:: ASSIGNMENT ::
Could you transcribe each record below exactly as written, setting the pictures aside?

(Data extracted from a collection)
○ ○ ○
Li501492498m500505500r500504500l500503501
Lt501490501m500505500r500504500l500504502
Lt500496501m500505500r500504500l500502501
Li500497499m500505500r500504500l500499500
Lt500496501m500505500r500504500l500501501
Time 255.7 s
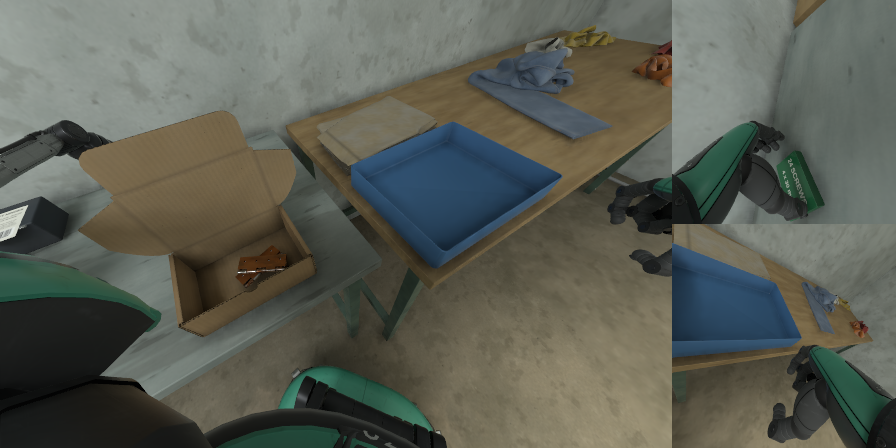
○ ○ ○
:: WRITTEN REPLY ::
Li501492498m500505500r500504500l500503501
Lt501490501m500505500r500504500l500504502
Lt500496501m500505500r500504500l500502501
Li500497499m500505500r500504500l500499500
Lt500496501m500505500r500504500l500501501
Time 255.7 s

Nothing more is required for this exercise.